A few drops of water sprinkled my forehead, and when I turned to look between the trees, I let out a low gasp. A huge wall of water was heading for us, so insane in its torrent that it tore massive trees right up out of the ground. I wasn’t sure that even gods could survive that force.
“A pocket sounds good,” I agreed, already diving toward Rome.
“I don’t have the power for a pocket in Minatsol,” Rome bit out, but then he let out a low exclamation. “Actually, it looks like I can access the power again.”
“Take Willa now!” Coen demanded, rushing to add, “We’ll take the long way around and meet you at the top of Champion’s Peak.”

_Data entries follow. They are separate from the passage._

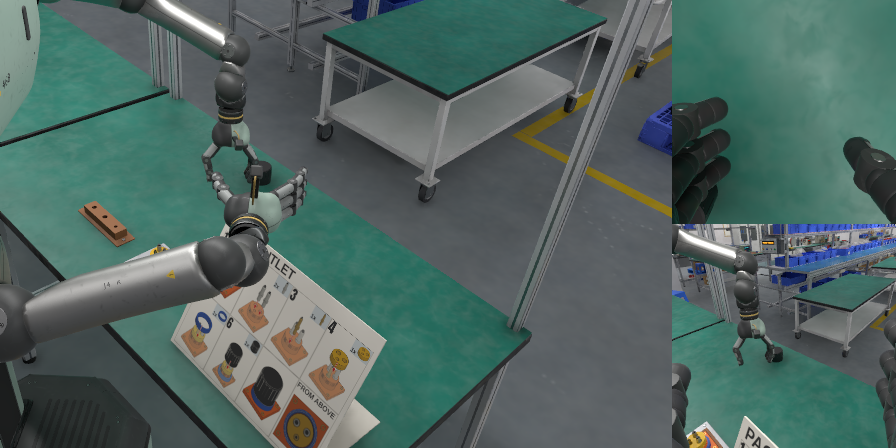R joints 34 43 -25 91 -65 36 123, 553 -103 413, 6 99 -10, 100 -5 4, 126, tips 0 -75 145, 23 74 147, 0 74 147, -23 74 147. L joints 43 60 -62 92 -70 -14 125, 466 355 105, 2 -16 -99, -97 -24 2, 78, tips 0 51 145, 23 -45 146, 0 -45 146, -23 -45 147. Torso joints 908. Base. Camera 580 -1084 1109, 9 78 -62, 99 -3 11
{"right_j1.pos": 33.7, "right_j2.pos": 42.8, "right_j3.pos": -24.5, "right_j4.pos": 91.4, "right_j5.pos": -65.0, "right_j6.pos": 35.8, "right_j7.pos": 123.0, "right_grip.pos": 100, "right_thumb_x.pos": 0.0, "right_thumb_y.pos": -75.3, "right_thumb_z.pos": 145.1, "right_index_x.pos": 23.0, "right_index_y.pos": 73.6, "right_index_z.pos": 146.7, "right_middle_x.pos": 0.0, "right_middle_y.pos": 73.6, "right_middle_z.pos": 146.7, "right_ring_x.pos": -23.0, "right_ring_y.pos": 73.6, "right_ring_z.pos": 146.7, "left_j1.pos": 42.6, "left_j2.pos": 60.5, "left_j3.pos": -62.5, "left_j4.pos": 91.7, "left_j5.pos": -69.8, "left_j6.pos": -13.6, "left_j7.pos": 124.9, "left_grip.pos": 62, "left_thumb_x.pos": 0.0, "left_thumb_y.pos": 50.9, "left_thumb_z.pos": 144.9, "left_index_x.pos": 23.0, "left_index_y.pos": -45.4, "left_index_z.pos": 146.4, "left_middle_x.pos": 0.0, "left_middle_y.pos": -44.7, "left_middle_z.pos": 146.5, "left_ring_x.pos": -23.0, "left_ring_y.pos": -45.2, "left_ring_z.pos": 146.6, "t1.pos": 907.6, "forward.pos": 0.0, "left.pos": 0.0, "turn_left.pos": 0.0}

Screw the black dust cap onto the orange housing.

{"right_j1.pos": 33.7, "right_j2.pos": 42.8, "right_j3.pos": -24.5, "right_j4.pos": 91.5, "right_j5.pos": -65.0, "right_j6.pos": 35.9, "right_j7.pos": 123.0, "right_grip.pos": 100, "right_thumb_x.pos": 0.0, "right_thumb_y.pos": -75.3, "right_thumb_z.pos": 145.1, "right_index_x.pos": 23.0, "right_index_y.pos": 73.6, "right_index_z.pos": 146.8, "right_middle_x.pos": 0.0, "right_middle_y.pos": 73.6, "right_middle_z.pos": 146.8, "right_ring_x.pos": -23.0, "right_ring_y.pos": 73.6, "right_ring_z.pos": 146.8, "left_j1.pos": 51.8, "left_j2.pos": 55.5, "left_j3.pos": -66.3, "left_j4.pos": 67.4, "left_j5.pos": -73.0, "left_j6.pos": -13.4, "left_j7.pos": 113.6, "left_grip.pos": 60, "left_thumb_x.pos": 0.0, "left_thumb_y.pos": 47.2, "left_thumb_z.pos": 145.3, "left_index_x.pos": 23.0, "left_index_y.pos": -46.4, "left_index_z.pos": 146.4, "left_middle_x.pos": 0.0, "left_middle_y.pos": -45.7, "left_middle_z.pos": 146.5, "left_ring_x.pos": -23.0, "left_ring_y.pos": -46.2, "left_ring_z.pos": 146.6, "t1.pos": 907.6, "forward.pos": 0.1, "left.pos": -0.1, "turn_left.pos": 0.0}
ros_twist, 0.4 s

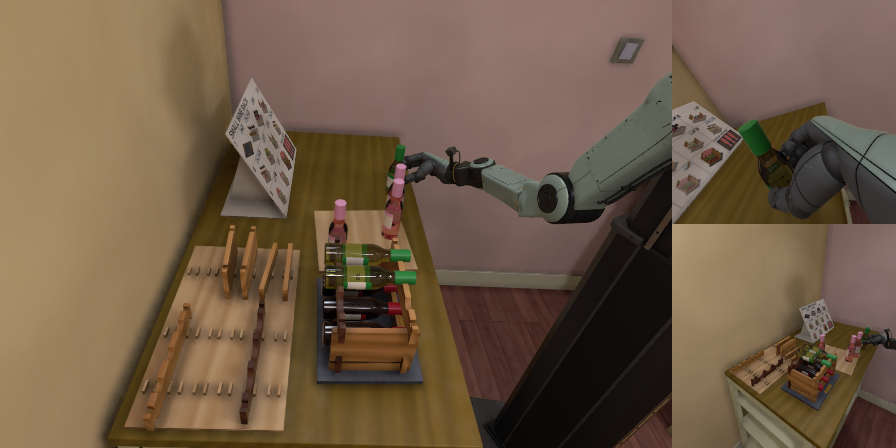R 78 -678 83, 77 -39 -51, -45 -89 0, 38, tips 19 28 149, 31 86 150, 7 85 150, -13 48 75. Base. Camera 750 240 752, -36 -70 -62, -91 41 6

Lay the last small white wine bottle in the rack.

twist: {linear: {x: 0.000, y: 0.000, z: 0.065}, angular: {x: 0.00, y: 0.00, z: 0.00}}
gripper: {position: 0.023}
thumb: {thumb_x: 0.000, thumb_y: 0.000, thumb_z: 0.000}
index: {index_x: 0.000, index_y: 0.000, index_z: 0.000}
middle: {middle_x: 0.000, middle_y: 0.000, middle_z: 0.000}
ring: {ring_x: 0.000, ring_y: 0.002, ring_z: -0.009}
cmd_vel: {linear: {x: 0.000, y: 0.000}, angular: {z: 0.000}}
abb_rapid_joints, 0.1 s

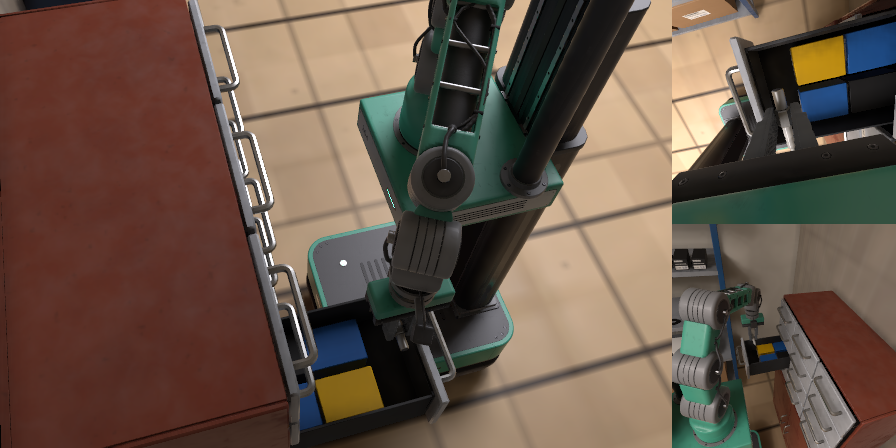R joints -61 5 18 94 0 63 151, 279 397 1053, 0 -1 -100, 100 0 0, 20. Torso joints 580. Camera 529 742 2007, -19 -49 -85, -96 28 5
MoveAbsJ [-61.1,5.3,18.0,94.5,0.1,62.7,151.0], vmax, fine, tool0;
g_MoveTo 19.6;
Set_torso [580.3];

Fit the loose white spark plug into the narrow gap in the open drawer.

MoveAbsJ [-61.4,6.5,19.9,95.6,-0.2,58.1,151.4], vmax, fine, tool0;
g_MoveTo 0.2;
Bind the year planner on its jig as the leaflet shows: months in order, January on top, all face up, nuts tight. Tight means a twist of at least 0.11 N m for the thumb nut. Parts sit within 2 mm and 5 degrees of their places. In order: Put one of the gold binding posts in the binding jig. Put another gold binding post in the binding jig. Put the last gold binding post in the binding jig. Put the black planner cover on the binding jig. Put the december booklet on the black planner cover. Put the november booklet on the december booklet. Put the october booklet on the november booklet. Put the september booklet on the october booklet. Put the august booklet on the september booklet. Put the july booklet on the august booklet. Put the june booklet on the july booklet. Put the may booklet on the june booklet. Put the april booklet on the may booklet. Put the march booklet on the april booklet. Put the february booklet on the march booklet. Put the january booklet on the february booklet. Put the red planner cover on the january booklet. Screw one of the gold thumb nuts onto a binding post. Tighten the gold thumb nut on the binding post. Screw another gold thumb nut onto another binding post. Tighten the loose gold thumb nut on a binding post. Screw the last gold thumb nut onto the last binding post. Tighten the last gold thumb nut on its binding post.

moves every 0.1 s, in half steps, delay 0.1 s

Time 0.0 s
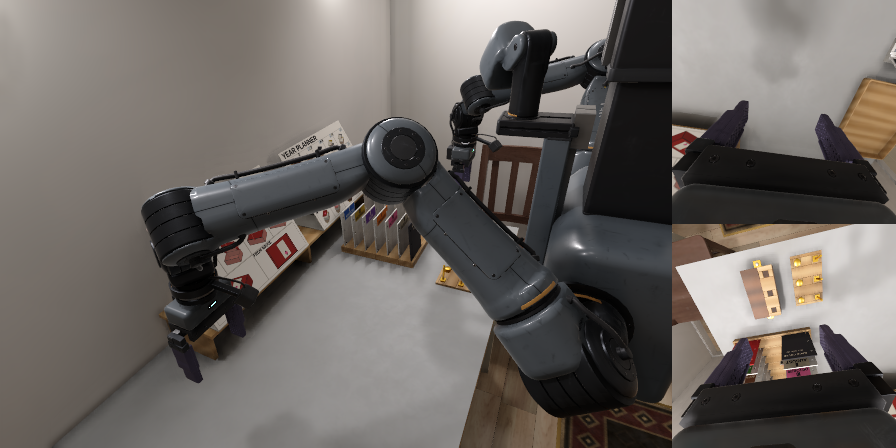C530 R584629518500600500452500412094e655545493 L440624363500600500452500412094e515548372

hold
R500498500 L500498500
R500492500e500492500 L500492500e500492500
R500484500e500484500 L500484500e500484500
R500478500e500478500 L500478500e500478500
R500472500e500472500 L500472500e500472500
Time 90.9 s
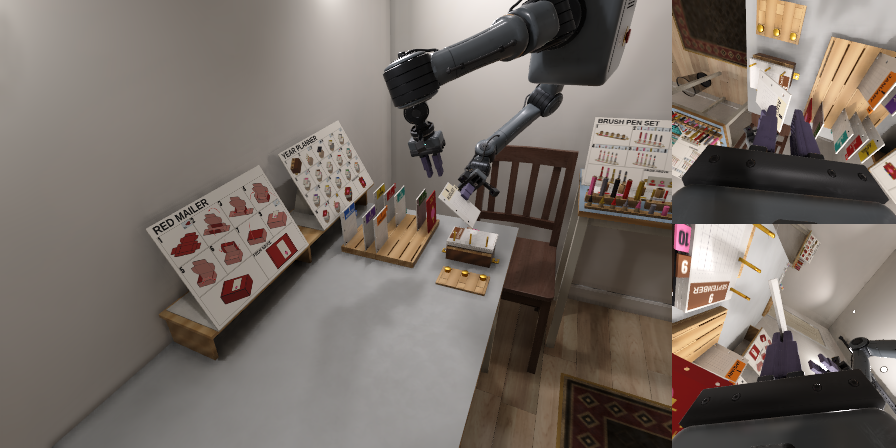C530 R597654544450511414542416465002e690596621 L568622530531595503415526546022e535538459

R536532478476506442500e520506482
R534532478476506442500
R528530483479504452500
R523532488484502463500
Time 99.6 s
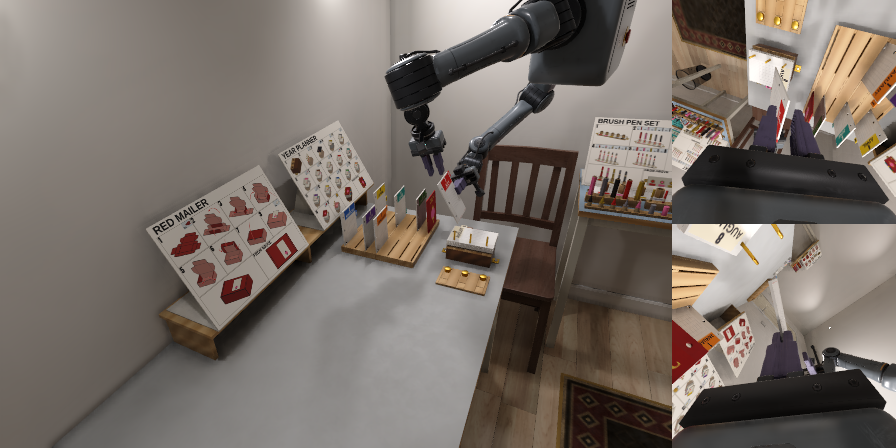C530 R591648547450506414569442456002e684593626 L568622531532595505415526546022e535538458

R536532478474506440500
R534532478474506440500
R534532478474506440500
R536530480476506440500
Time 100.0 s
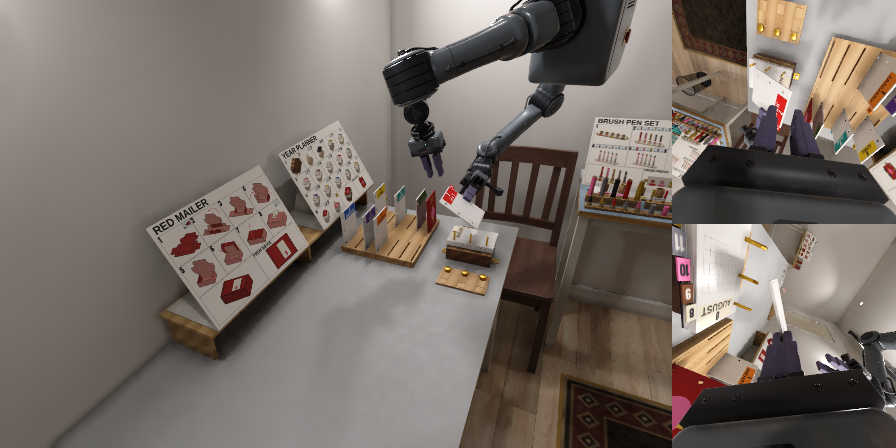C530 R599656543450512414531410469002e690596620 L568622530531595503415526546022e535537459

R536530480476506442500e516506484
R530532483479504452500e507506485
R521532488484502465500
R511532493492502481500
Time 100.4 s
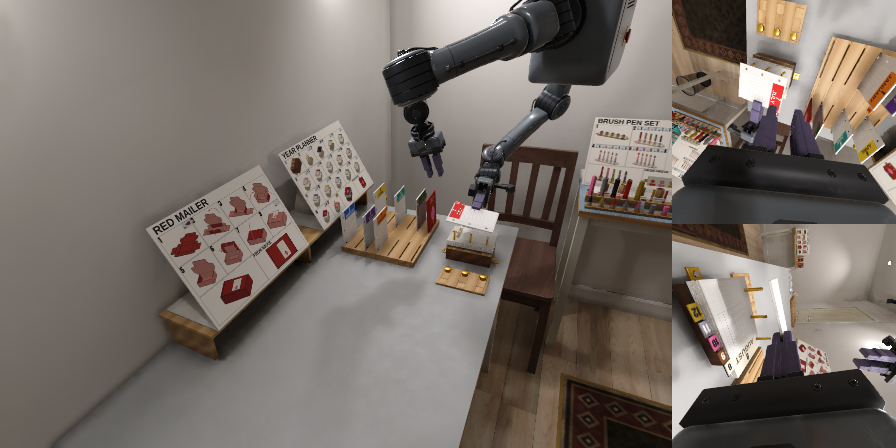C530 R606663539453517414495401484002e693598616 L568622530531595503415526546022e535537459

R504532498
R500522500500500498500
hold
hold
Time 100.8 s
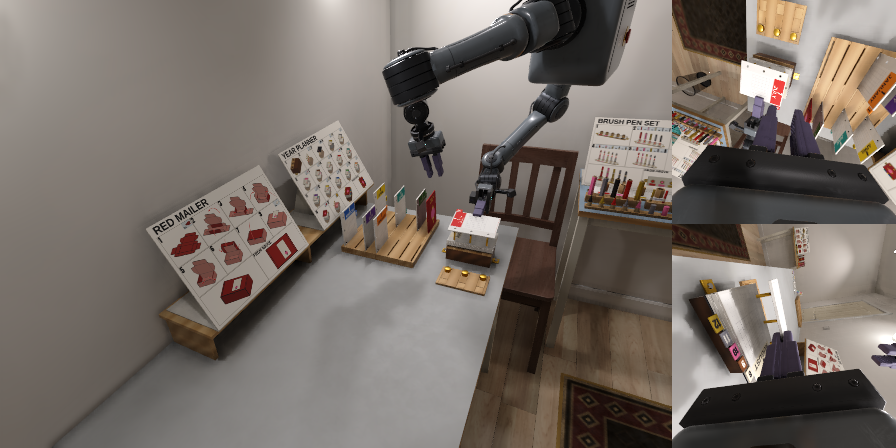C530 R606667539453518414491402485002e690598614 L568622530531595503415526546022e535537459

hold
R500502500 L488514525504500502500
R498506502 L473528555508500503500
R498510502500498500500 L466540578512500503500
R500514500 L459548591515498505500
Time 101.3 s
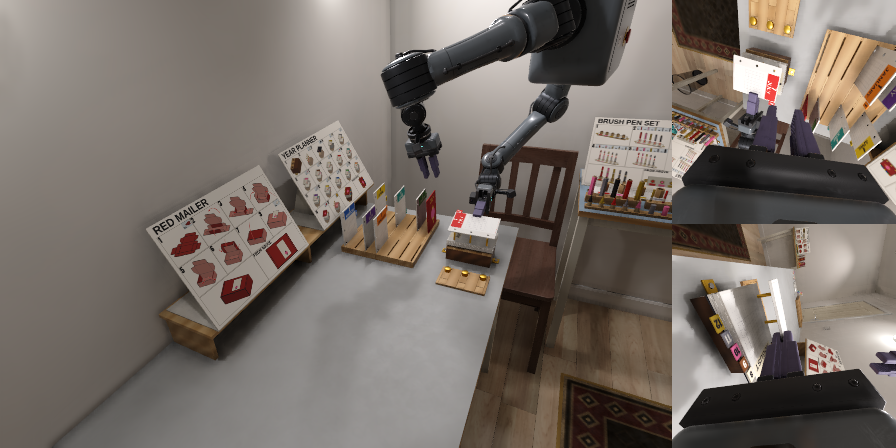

I opened my mouth to protest, because I was not cool with leaving them behind in the midst of the Great River release, but before I could say anything, Rome had pulled me through a pocket.
As soon as the pressure eased, I swung toward Rome. “Are they going to be okay? How come we managed to use a pocket but no one else could?”
He shook his head, worry creasing his brow. “I’m not totally sure. Normally there’s not enough power here for a lot of our god tricks, which is why we’ve always taken the ‘back ways’ into Topia. But this time it worked … easily. It’s possible that it was because of your power combined with mine. The moment I touched you …” He trailed off.
“And maybe, if the other gods released their channels at the same time … the power is spreading back to Minatsol.” A slight awe entered my voice.